We write to request an investigation by your office into a pattern of conduct that includes improper political interference, ignoring standards for recusal, and abrogating Attorney General guidelines, among other improper considerations. We ask that your office review the events highlighted above, as well as any other related actions you find during the course of your investigation. The American people deserve to know the full extent of the politicization of the Department of Justice. They deserve a Department that is guided by the facts and the law, and not by the President’s political interests.

Sincerely,

 

cc: The Honorable Jim Jordan, Ranking Member, House Committee on the Judiciary


[1] Michael D. Shear and Adam Goldman, Michael Flynn Pleads Guilty to Lying to the F.B.I. and Will Cooperate with Russia Inquiry, N.Y. Times, Dec. 1, 2017; see also James V. Grimaldi, et al., Mueller Probes Flynn’s Role in Alleged Plan to Deliver Cleric to Turkey, Wall St. Journal, Nov. 10, 2017.
[2] Susan Hennessey et al., An ugly day for the Justice Department, Lawfare, May 7, 2020.
[3] U.S. v. Flynn, Crim.

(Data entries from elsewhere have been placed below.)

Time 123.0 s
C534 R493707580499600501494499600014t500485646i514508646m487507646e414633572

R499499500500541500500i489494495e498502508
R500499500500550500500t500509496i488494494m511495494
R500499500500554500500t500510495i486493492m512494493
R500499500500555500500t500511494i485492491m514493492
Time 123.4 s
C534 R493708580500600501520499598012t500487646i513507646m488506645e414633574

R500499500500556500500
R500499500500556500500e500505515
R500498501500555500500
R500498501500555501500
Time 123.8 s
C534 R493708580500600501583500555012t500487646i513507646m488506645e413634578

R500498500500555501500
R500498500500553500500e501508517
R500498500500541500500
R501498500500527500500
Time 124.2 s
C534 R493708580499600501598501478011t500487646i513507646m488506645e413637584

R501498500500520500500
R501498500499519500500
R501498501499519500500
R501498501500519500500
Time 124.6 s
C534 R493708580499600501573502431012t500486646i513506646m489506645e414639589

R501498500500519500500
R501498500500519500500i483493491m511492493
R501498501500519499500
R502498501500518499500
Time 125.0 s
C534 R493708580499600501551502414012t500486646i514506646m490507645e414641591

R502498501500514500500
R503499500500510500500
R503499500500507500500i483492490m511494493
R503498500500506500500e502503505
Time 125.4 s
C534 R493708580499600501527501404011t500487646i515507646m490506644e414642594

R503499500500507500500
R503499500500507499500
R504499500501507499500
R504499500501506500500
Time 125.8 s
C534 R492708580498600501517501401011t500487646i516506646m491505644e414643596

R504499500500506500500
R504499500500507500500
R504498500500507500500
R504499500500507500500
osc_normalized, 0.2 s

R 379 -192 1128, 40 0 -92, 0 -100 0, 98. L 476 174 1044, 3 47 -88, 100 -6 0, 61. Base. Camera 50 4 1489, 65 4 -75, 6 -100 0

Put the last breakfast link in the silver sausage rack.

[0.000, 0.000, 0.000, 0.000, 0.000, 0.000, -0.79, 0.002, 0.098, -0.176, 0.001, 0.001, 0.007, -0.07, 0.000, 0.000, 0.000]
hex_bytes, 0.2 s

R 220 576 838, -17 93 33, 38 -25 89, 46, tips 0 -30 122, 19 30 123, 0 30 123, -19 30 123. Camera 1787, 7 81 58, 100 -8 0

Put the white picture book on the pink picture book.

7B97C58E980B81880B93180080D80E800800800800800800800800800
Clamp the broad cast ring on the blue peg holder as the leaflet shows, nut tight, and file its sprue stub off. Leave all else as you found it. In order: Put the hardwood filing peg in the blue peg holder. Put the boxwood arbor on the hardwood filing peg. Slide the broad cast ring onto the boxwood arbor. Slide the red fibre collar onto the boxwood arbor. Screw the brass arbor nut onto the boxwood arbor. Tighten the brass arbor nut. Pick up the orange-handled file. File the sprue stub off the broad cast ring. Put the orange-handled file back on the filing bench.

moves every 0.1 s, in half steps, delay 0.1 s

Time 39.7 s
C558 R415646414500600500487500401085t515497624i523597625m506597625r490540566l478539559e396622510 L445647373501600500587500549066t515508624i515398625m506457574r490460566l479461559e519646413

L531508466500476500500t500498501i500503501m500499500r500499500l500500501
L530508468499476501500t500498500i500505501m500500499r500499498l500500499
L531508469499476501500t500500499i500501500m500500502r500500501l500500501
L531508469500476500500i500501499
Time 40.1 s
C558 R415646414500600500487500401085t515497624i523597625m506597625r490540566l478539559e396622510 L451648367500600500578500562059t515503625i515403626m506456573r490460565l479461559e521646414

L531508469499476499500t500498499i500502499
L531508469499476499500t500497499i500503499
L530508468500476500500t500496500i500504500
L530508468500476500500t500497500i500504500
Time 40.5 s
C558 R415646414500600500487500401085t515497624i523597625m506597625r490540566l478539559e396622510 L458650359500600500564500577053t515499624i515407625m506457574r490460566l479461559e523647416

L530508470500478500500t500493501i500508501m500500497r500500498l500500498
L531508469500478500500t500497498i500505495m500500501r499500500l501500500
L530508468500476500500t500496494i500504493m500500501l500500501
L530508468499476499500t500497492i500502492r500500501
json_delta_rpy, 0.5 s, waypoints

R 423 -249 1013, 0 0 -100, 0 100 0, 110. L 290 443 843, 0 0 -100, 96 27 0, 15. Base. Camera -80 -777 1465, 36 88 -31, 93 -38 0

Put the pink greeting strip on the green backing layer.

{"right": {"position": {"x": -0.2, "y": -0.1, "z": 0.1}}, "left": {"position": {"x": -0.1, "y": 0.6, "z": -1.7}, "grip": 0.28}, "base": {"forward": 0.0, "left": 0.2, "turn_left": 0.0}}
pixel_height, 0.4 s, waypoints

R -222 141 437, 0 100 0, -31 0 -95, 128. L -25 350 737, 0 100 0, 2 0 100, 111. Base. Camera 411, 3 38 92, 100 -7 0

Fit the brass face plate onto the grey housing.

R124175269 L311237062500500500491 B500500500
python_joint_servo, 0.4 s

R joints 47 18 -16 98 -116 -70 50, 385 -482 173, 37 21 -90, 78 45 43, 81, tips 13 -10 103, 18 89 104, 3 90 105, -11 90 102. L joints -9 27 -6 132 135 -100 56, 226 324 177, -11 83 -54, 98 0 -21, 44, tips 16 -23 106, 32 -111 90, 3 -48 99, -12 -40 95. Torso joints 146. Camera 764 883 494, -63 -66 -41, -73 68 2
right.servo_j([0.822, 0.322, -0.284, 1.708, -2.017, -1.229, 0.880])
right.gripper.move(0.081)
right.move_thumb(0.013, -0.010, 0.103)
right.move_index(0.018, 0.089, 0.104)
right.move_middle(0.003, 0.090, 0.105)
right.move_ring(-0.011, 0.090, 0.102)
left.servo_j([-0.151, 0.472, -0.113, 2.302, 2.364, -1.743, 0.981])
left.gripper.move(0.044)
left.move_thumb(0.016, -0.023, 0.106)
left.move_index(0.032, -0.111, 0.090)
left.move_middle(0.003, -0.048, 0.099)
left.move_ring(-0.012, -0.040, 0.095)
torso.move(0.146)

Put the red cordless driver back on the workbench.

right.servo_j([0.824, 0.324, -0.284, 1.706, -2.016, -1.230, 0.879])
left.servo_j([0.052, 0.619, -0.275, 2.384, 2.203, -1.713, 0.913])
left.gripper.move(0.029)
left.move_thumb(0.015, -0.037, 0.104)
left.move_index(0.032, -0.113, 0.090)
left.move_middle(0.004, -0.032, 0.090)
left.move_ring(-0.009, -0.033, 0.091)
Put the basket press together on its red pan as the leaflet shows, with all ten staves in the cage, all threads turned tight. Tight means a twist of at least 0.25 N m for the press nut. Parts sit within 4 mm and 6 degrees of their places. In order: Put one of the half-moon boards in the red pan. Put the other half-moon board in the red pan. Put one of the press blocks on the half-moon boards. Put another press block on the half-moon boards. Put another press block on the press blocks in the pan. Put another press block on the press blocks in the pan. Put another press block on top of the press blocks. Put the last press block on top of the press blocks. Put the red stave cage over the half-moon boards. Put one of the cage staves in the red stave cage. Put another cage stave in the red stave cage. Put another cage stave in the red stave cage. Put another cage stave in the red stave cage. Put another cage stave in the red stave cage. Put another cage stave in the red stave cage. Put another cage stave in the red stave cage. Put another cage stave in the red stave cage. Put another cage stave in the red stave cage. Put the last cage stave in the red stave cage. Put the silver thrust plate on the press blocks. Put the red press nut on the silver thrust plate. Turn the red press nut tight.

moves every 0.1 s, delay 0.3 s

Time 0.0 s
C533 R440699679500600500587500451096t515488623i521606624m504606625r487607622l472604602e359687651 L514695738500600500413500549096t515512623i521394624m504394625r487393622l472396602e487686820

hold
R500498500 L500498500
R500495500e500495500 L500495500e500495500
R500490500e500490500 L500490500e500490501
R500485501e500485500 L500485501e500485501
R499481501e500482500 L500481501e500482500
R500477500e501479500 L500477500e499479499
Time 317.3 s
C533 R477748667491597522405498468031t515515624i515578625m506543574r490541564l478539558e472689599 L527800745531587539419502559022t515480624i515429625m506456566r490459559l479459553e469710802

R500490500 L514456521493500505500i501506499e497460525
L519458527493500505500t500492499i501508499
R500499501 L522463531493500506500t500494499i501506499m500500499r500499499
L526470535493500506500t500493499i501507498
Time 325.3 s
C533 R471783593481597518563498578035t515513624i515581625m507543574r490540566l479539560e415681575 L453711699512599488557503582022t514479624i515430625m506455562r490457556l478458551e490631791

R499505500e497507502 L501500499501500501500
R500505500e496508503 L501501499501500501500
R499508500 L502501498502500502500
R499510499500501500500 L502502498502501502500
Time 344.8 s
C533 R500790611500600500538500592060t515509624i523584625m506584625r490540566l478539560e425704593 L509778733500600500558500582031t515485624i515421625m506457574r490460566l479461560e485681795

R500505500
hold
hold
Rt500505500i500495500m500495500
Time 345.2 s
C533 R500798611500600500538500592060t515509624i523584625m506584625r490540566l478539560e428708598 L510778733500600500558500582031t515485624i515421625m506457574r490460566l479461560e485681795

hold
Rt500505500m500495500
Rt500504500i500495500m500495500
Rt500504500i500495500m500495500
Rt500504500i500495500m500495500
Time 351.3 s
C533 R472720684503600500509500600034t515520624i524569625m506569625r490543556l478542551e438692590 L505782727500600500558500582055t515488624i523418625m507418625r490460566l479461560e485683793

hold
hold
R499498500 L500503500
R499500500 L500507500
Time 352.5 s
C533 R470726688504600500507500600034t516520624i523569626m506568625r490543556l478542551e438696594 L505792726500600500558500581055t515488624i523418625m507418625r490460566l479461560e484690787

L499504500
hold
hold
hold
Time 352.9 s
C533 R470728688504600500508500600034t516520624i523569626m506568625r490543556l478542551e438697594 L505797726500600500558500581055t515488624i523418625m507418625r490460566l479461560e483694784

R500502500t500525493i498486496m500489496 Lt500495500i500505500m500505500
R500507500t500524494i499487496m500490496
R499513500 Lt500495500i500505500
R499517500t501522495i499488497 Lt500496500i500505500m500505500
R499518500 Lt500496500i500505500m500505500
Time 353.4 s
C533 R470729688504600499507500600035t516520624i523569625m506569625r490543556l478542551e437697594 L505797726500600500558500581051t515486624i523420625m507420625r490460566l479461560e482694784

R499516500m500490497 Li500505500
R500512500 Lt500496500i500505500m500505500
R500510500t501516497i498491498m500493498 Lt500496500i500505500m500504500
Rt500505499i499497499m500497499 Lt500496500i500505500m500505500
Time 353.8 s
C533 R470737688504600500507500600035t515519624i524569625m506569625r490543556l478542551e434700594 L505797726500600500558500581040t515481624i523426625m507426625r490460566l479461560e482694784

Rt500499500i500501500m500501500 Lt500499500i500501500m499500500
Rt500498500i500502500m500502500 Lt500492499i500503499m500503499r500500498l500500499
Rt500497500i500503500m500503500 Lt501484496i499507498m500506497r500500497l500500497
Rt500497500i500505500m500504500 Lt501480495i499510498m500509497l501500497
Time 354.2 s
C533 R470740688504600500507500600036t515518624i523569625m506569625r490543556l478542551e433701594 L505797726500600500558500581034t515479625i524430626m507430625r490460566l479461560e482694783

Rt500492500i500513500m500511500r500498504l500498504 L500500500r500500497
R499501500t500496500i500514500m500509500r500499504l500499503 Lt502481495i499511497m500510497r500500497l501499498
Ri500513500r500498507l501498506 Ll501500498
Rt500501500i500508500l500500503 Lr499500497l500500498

No 17-232 (Government’s Motion to Dismiss the Criminal Information against the Defendant Michael T. Flynn) (D.D.C. 2020). See also, Matt Zapotosky and Devlin Barrett, Barr faces fresh scrutiny over Stone sentencing controversy, Wash. Post, Feb. 12, 2020.
[4] Quint Forgey, ‘Dirty, filthy cops’: Trump blasts Michael Flynn investigation after new FBI documents released, Politico, Apr. 30, 2020.
[5] Natasha Bertrand et al., Mueller complained to Barr about Russia report memo, Politico, Apr. 30, 2019.
[6] Kristine Phillips and Kevin Johnson, Justice Department ends inquiry of hush-money payments in final months of Donald Trump’s campaign, judge says, USA Today, July 17, 2019.
[7] Morgan Chalfant, Trump criticizes ‘very unfair’ sentencing recommendation for Roger Stone, The Hill, Feb. 11, 2020.
[8] Matt Zapotsky, et al., Prosecutors quit amid escalating Justice Dept. fight over Roger Stone’s prison term, Wash. Post, Feb. 11, 2020.
[9] Spencer S. Hsu, Justice Dept. abandons prosecution of Russian firm indicted in Mueller election interference probe, Wash. Post, Mar. 16, 2020.
[10] See, e.g., William K. Rashbaum and Katie Benner, Paul Manafort Seemed Headed to Rikers. Then the Justice Department Intervened, N. Y. Times, June 17, 2019; Jesse Eisinger and Kevin Wack, How Trump’s Political Appointees Overruled Tougher Settlements With Big Banks, ProPublica, Aug. 2, 2019; Devlin Barrett, et al., William Barr personally asked foreign officials to aid inquiry into CIA, FBI activities in 2016, Wash. Post, Sep. 30, 2019; Hiroko Tabuchi, General Motors Sides With Trump in Emissions Fight, Splitting the Industry, N. Y. Times, Oct. 28, 2019; Matt Zapotosky and Devlin Barrett, Barr acknowledges Justice Dept. has created ‘intake process’ to vet Giuliani’s information on Bidens, Wash. Post, Feb. 10, 2020; Jesse Eisinger and James Bandler, Walmart Was Almost Charged Criminally Over Opioids. Trump Appointees Killed the Indictment, ProPublica, Mar. 25, 2020.
[11] 5 U.S.C. §§ 7323(a) and 7324(a).
[12] Memorandum for All Department of Justice Non-Career Employees, Lee J. Lotfthus, Asst. Attorney General for Administration, Aug. 16, 2018.
[13] 28 U.S.C. § 528; 28 C.F.R. § 45.2.